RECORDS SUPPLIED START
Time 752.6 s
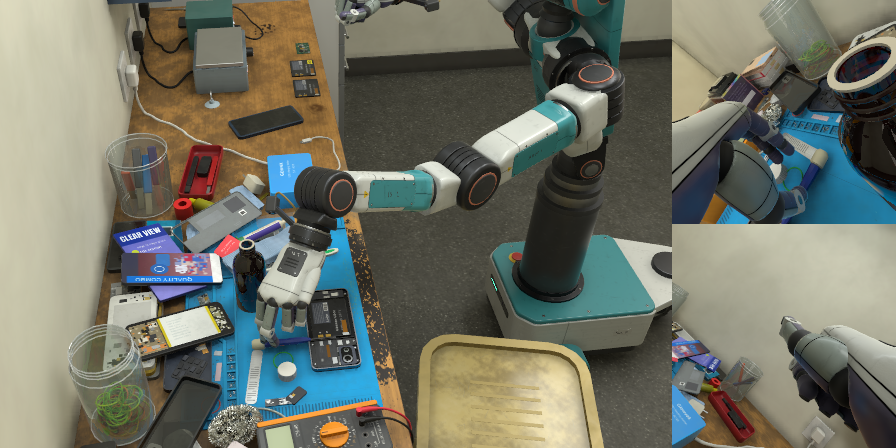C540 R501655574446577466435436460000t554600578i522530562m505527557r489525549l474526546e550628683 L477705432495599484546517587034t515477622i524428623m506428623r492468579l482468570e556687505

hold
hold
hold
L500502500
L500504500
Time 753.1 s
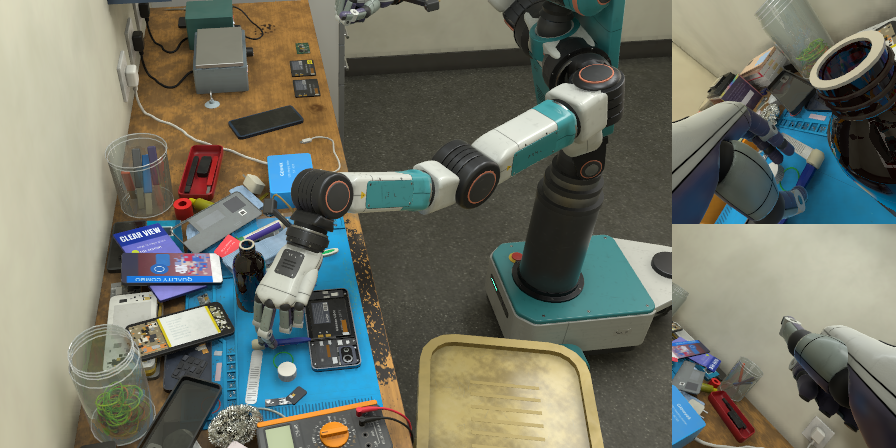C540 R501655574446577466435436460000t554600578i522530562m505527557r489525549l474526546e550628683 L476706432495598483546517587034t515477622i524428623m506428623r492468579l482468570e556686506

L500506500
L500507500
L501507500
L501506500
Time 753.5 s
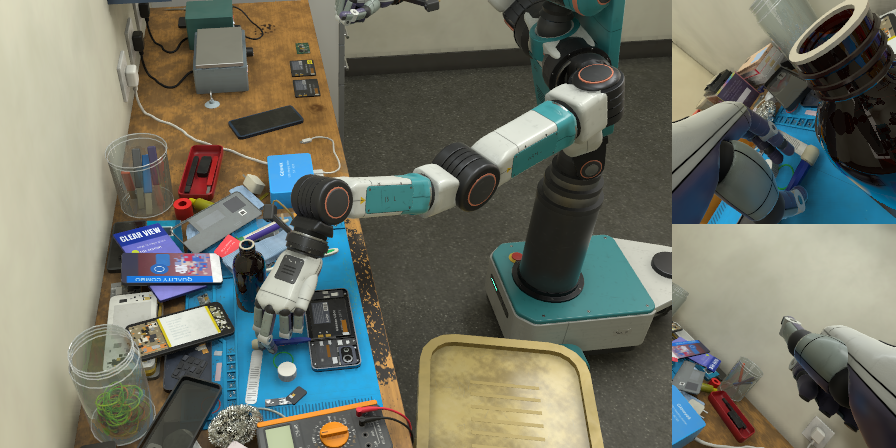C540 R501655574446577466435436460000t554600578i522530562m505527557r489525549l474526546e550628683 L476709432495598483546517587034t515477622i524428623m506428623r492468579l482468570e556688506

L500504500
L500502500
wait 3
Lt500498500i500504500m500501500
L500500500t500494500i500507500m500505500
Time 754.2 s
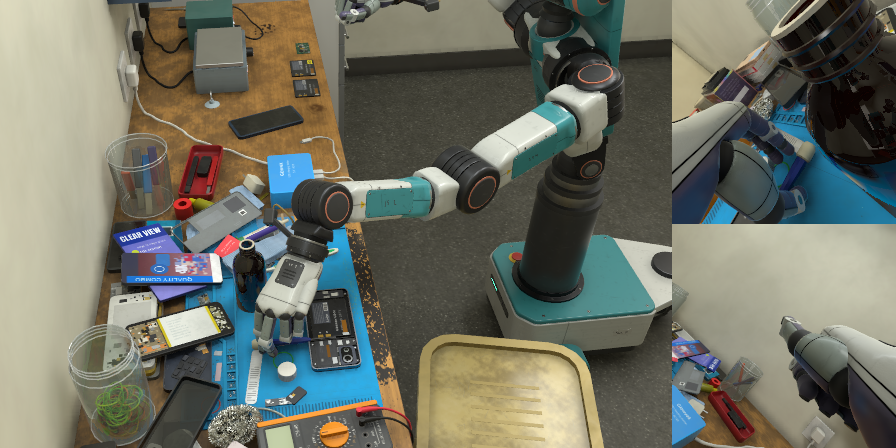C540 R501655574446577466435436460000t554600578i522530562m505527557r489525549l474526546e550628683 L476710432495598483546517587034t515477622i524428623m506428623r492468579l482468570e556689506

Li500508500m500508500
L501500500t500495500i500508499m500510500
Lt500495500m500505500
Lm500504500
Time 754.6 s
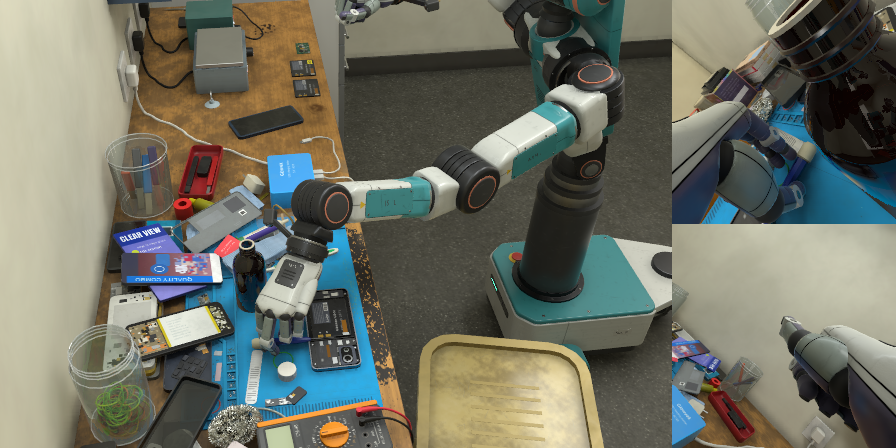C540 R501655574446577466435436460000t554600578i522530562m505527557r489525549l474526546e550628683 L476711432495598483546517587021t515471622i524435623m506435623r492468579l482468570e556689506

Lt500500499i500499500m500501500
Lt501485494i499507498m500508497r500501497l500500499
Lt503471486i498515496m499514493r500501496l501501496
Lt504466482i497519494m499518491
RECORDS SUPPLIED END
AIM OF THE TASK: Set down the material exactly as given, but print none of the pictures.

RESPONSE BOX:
Time 752.6 s
C540 R501655574446577466435436460000t554600578i522530562m505527557r489525549l474526546e550628683 L477705432495599484546517587034t515477622i524428623m506428623r492468579l482468570e556687505

hold
hold
hold
L500502500
L500504500
Time 753.1 s
C540 R501655574446577466435436460000t554600578i522530562m505527557r489525549l474526546e550628683 L476706432495598483546517587034t515477622i524428623m506428623r492468579l482468570e556686506

L500506500
L500507500
L501507500
L501506500
Time 753.5 s
C540 R501655574446577466435436460000t554600578i522530562m505527557r489525549l474526546e550628683 L476709432495598483546517587034t515477622i524428623m506428623r492468579l482468570e556688506

L500504500
L500502500
wait 3
Lt500498500i500504500m500501500
L500500500t500494500i500507500m500505500
Time 754.2 s
C540 R501655574446577466435436460000t554600578i522530562m505527557r489525549l474526546e550628683 L476710432495598483546517587034t515477622i524428623m506428623r492468579l482468570e556689506

Li500508500m500508500
L501500500t500495500i500508499m500510500
Lt500495500m500505500
Lm500504500
Time 754.6 s
C540 R501655574446577466435436460000t554600578i522530562m505527557r489525549l474526546e550628683 L476711432495598483546517587021t515471622i524435623m506435623r492468579l482468570e556689506

Lt500500499i500499500m500501500
Lt501485494i499507498m500508497r500501497l500500499
Lt503471486i498515496m499514493r500501496l501501496
Lt504466482i497519494m499518491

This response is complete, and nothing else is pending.